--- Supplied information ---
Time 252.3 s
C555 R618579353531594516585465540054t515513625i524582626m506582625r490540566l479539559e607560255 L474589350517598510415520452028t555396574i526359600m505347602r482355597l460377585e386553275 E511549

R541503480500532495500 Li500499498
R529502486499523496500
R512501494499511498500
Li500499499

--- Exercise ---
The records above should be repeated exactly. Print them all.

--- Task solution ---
Time 252.3 s
C555 R618579353531594516585465540054t515513625i524582626m506582625r490540566l479539559e607560255 L474589350517598510415520452028t555396574i526359600m505347602r482355597l460377585e386553275 E511549

R541503480500532495500 Li500499498
R529502486499523496500
R512501494499511498500
Li500499499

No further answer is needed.